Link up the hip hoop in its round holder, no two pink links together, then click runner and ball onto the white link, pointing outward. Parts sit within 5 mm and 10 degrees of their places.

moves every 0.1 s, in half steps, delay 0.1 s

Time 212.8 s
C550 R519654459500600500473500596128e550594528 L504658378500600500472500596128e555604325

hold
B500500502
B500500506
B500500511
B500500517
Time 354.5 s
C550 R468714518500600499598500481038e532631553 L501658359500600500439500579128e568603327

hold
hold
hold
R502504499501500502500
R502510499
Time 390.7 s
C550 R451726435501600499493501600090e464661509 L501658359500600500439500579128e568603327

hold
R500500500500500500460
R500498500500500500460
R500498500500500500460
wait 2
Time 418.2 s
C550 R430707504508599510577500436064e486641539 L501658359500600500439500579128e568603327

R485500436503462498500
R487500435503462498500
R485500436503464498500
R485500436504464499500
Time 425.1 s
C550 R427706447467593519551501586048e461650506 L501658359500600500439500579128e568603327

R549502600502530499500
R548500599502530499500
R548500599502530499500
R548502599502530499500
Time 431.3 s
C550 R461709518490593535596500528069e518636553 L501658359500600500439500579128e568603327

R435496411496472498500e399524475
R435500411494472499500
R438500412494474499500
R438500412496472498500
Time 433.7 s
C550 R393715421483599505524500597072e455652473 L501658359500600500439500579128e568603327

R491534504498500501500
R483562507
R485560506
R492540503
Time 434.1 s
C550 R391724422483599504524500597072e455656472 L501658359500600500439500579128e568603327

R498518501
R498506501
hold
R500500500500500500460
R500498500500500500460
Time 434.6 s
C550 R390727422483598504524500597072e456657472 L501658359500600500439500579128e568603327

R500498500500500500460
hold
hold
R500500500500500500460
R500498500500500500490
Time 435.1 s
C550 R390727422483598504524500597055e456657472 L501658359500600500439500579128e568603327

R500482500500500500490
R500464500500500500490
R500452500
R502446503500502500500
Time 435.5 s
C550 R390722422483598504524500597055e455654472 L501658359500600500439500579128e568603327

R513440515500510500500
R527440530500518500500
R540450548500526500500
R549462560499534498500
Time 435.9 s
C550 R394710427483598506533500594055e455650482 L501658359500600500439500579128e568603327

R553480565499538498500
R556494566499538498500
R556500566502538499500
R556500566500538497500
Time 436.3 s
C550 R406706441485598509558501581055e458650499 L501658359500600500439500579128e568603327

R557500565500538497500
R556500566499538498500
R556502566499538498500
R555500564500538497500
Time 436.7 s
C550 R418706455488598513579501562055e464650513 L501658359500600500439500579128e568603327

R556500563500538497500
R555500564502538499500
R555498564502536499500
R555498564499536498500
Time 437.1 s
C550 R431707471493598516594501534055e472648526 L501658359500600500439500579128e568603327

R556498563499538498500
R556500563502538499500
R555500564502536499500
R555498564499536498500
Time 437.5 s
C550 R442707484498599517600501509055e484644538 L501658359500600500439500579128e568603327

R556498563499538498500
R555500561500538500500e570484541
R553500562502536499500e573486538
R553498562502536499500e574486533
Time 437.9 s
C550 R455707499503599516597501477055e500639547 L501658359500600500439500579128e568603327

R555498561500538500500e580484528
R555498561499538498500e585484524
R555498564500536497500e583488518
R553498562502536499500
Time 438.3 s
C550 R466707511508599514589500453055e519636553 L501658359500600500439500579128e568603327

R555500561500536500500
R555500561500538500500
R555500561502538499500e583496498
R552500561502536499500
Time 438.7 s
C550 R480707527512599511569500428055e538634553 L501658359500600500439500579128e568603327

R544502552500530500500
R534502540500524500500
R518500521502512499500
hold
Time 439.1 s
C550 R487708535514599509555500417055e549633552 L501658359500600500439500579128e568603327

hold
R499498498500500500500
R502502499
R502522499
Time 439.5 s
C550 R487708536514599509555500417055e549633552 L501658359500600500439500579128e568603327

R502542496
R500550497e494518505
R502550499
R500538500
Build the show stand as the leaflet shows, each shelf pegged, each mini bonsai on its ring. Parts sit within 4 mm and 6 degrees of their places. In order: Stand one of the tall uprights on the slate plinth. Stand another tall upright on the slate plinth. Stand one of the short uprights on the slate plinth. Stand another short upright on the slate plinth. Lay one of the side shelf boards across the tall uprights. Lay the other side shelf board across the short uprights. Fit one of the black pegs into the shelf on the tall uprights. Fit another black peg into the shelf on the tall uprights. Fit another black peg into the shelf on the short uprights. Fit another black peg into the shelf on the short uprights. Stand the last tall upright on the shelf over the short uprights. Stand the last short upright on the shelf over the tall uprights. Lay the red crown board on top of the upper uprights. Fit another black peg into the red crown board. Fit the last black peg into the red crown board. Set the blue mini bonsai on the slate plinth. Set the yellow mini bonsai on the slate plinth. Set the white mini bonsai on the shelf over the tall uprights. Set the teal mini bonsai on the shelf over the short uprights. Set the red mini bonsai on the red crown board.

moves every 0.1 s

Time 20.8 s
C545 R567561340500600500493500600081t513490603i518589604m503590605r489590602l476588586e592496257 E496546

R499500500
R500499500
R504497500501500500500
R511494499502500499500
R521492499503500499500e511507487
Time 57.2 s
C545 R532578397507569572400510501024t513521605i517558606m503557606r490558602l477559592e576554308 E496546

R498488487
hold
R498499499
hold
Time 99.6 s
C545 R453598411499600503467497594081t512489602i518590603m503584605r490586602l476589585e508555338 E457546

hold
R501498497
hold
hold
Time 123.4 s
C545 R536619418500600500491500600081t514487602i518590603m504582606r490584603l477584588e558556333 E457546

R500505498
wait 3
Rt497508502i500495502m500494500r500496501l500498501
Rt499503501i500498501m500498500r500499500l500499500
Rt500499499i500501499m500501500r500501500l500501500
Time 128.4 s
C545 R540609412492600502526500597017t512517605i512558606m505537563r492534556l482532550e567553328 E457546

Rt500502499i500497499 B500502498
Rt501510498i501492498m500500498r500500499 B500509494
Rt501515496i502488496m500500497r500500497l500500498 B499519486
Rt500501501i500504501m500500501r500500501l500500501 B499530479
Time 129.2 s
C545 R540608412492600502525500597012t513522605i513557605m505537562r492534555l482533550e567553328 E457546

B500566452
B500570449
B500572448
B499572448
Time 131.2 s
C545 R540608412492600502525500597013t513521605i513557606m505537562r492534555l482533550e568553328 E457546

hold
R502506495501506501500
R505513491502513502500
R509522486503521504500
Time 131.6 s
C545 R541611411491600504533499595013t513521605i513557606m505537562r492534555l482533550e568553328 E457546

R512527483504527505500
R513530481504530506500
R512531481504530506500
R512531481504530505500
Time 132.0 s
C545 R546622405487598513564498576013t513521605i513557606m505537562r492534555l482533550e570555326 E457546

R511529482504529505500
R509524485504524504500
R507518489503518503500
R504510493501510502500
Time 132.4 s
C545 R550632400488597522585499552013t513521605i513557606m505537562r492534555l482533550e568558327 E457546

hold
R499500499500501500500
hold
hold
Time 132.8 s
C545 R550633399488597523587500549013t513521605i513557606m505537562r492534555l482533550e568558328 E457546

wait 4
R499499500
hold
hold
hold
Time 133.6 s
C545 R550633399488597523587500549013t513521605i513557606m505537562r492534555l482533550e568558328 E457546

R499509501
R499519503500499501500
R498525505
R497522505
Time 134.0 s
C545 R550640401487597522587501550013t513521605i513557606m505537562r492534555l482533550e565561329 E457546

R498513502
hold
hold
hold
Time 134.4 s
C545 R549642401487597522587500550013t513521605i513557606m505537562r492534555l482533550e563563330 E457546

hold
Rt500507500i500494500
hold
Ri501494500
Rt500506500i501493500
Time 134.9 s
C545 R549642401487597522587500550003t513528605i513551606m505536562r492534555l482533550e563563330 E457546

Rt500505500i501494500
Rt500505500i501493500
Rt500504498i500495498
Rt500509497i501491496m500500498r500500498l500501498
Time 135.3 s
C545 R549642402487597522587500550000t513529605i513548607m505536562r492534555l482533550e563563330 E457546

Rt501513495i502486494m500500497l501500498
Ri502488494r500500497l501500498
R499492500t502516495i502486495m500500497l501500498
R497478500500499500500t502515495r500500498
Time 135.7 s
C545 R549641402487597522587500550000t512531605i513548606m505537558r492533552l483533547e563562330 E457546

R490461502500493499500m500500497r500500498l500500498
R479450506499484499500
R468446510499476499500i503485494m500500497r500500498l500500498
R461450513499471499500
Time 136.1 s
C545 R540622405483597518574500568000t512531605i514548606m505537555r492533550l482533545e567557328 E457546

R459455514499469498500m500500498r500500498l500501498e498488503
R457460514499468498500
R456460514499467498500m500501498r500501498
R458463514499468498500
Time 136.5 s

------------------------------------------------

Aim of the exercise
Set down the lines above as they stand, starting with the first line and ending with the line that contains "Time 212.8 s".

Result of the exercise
Link up the hip hoop in its round holder, no two pink links together, then click runner and ball onto the white link, pointing outward. Parts sit within 5 mm and 10 degrees of their places.

moves every 0.1 s, in half steps, delay 0.1 s

Time 212.8 s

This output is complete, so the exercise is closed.